Cuma satu hal dalam riwayat ini yang membukakan kepada kita di zaman sekarang, bagaimana kaum Muslimin yang dahulu itu memandang pungutan zakat yang wajib itu. Mereka memandang suatu nikmat besar bagi diri mereka, kalau zakat mereka diterima. Dan orang-orang yang zakatnya dipandang haram membayarnya atau haram menerimanya, merasakan pulalah bahwa mereka adalah seorang yang hina, dan orang yang lain sangatlah kasihan melihat orang yang zakatnya ditolak itu."
Demikian tafsiran Sayyid Quthub tentang kejadian ini.
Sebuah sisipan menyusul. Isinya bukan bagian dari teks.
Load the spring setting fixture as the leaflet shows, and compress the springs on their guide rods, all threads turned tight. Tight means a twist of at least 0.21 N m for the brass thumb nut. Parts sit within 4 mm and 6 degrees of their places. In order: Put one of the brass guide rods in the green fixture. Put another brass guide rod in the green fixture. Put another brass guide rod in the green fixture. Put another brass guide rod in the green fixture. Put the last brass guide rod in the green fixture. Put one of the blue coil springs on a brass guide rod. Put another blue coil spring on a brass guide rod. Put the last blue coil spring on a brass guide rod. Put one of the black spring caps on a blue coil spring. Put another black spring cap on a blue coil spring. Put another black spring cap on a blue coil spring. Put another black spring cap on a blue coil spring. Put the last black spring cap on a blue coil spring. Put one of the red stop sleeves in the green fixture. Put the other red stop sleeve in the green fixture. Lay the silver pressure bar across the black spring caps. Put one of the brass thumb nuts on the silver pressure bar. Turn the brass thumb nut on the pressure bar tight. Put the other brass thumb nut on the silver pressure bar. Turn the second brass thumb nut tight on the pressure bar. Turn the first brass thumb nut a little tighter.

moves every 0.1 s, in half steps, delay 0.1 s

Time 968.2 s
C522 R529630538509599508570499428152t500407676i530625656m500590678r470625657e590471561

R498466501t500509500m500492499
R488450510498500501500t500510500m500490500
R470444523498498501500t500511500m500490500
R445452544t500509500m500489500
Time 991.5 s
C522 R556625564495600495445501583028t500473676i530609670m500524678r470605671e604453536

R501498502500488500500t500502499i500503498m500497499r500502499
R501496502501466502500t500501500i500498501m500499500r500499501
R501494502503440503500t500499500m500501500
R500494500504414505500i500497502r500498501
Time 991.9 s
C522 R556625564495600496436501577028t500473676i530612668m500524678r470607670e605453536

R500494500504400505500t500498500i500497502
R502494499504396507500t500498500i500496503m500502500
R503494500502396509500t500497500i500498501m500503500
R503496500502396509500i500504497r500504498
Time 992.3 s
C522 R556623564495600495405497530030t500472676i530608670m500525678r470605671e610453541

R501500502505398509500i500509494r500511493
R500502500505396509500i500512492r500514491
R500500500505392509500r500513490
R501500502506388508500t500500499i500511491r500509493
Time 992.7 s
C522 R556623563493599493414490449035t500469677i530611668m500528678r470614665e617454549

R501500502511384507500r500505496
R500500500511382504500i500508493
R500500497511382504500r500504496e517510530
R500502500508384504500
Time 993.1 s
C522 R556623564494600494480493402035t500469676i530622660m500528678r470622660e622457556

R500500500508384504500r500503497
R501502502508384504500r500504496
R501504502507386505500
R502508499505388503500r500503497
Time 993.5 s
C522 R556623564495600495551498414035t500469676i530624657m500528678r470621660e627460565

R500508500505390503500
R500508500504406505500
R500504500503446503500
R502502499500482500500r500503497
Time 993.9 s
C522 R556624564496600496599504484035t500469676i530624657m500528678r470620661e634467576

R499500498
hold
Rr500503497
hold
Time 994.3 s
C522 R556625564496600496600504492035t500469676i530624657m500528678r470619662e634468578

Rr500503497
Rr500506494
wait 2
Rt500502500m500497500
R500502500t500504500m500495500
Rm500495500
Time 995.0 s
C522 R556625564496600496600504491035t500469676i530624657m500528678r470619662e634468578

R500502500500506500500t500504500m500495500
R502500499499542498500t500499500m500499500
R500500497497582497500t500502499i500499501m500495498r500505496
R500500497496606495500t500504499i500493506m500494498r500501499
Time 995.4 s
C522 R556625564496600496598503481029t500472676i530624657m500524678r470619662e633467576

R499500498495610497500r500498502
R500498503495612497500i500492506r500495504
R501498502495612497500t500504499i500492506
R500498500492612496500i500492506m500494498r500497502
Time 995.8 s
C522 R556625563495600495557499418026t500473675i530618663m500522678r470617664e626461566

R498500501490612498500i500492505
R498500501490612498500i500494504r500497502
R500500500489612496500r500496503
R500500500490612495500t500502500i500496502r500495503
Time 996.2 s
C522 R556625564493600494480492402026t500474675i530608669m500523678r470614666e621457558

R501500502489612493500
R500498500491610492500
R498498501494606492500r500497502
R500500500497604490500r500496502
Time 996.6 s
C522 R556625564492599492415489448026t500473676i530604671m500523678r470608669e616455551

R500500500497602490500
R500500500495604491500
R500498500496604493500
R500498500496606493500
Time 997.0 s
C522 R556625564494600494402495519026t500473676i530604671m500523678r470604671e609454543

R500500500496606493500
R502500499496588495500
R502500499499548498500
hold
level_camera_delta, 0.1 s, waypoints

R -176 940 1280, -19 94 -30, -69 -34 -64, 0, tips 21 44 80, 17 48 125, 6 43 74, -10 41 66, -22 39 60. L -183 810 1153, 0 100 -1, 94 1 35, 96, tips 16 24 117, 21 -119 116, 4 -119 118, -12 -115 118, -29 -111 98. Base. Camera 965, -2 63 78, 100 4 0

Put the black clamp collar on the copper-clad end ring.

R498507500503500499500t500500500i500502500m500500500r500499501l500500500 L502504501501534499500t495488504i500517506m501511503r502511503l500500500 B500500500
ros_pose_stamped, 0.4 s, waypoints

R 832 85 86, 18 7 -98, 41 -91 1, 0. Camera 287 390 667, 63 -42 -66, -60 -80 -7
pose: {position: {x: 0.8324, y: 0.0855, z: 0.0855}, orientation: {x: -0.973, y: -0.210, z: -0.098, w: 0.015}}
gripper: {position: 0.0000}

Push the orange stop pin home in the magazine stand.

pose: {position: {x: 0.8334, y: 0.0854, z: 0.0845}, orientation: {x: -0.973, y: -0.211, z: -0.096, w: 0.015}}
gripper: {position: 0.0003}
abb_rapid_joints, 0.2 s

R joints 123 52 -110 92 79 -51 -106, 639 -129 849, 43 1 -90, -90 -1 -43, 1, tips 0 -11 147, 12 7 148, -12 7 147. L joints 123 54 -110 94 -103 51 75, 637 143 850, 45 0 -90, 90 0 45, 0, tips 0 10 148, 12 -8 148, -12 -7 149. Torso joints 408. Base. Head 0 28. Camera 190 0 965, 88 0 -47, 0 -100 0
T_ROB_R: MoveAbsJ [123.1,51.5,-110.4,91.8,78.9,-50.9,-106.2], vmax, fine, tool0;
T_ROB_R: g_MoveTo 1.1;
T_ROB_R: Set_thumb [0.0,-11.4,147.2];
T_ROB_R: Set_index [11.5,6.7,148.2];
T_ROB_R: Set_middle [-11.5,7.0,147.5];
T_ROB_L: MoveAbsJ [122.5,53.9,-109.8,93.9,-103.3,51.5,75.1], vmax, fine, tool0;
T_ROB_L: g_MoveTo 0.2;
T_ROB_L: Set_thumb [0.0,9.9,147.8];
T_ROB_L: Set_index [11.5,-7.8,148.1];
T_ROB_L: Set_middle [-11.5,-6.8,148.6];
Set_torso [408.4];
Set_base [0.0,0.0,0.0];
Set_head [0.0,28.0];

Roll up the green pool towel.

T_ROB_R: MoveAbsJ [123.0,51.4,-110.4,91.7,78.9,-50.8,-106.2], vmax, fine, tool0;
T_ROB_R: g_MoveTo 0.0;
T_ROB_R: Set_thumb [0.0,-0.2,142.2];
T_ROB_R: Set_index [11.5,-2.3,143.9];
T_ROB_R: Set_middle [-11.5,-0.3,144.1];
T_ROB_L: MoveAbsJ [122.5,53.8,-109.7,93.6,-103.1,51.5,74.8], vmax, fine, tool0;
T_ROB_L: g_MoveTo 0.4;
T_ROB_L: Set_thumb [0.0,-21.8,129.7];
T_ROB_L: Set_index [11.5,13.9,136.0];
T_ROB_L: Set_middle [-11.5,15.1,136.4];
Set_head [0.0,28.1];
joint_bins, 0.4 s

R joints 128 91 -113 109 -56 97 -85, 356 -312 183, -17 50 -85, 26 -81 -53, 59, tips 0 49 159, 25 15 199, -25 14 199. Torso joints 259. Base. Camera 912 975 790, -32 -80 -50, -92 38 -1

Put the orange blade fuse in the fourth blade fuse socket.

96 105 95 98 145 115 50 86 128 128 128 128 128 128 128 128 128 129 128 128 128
Setelah kita lihat tafsir-tafsir tertua, hampir semuanya menulis riwayat Tsa'labah ini tanpa komentar. Zaman baru kita ini, datang komentar Sayyid Rasyid Ridha yang meragukan nilai riwayat itu. Tetapi Sayyid QuthUb yang datang sesudah Sayyid
Rasyid Ridha menguatkan riwayat itu kembali dengan suatu keterangan yang tidak lagi meragukan kebenaran riwayat Tsa'labah.
Kedua keterangan itu, dari Sayyid Rasyid dan Sayyid Quthub memperlihatkan bagaimana perkembangan ijtihad ulama-ulama besar Islam pada zaman modern, yang tidak mengurangi iman kita kepada kitab Allah.